Under the boardwalk down by the sea - that’s where Linda Paul’s life work is. Paul was honored as Volunteer of the Year by the National Marine Sanctuary Foundation last summer in Washington, D.C.

The awards ceremony was held during Capitol Hill Oceans week, a three-day symposium on ocean and coastal issues. She was in good company. Former White House Chief of Staff Leon Panetta, Retired Adm. James Watkins, U.S. Sen. Judd Gregg (R- NH), and U.S. Rep. Norm Dicks (D-WA) also were honored.

Paul’s volunteer work with the aquatics division of the Hawaii Audubon Society led to her serving as its executive director for the past six years.

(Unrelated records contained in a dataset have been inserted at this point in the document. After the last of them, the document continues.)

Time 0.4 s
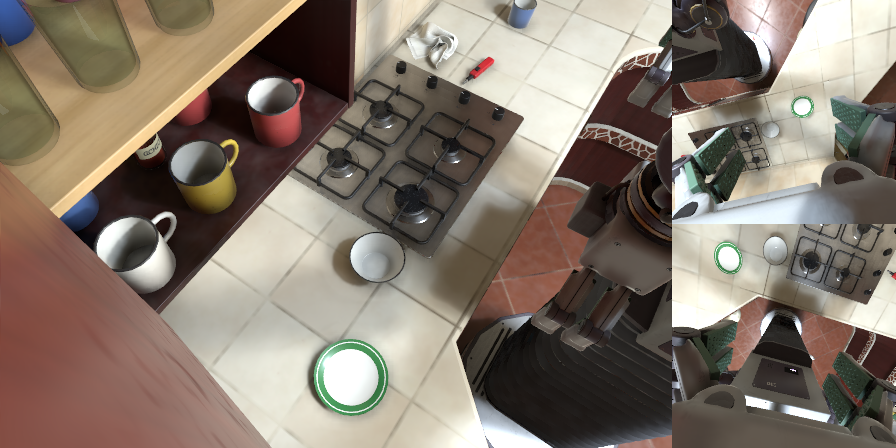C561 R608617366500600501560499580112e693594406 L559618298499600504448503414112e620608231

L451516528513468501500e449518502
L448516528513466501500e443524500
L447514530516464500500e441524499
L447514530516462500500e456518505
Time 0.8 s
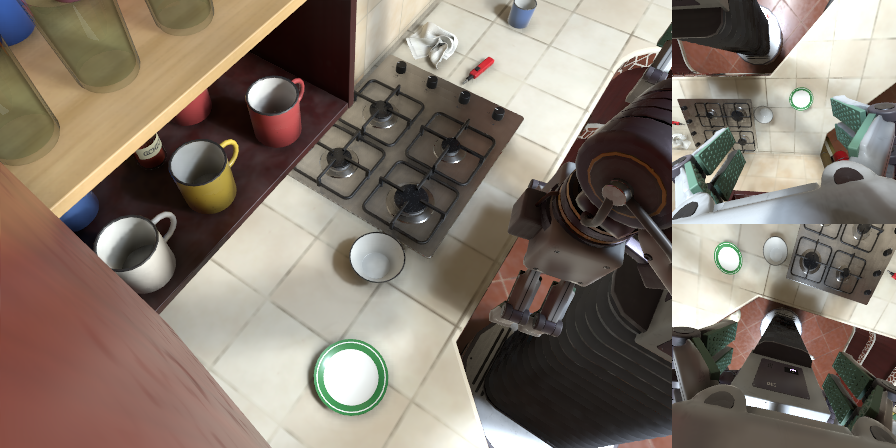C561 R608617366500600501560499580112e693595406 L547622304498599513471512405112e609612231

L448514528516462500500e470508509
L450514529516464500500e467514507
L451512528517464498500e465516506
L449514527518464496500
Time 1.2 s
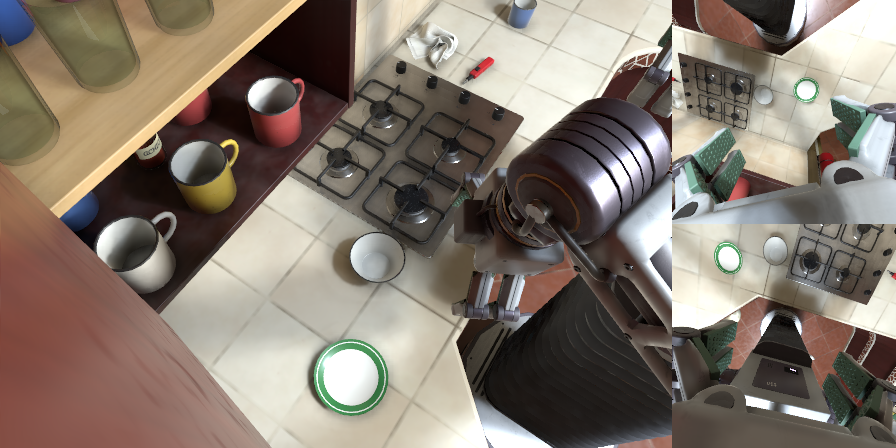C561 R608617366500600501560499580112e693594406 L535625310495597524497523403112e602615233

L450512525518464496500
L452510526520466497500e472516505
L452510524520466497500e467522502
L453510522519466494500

“Our environment has too many people, and we can’t make the people go away. We can mitigate the way we treat our resources,” explains Paul.

In addition, she’s been a volunteer vice chair of the Northwestern Hawaiian Islands Coral Reef Ecosystem Reserve Advisory Council since 2003.

Originally from Southern California, Paul became interested in marine sanctuaries when she was a University of Hawaii student getting her master’s in zoology, and she was studying the behavior of Hawaiian spiny lobster, Panullirus marginatus, in the Northwestern Hawaiian Islands. Since then, she has co-authored two videos, developed marketing materials and given presentations about the Northwestern Hawaiian Islands. She also received her law degree from UH’s Richardson School of Law.

Since the Northwestern Hawaiian Islands were declared a marine national monument by President George W. Bush in June, Paul has been instrumental in recruiting 28 non-profit organizations to work on getting it listed as a World Heritage Site.

Another of her upcoming projects with the Hawaii Audubon Society is to create a pilot coral reef rangers program for Kailua Intermediate School students. The grant-writing process can generate money to hire a part-time teacher to lead field trips and teach the children about coral reef monitoring, marine debris and invasive species removal.

Paul is also closely following a bill currently in the Legislature which concerns enforcing laws prohibiting the catching of fish that are too small.

Paul lives in Kailua with husband Jim, an attorney, a senior partner with Paul Johnson Park and Niles. They have three adult children and five grandchildren on the Mainland.